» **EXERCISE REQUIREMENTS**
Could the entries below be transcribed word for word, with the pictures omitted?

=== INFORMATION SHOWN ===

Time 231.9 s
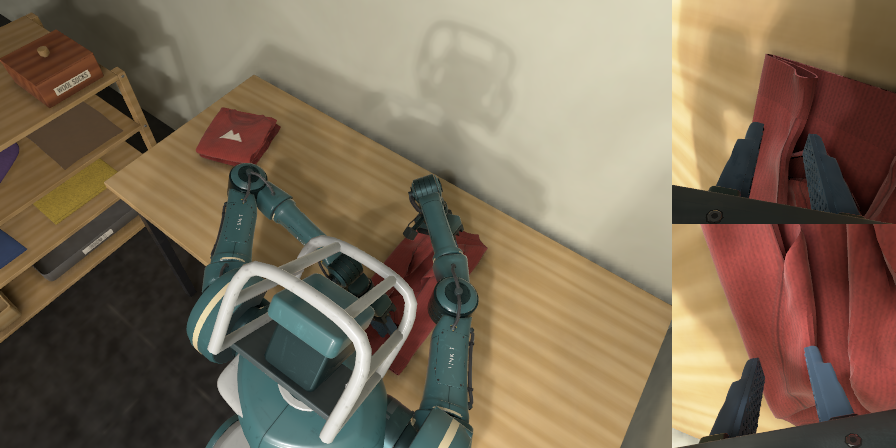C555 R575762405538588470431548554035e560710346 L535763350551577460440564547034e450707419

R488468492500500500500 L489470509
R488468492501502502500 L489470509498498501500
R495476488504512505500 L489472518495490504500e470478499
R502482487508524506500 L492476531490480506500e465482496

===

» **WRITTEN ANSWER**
Time 231.9 s
C555 R575762405538588470431548554035e560710346 L535763350551577460440564547034e450707419

R488468492500500500500 L489470509
R488468492501502502500 L489470509498498501500
R495476488504512505500 L489472518495490504500e470478499
R502482487508524506500 L492476531490480506500e465482496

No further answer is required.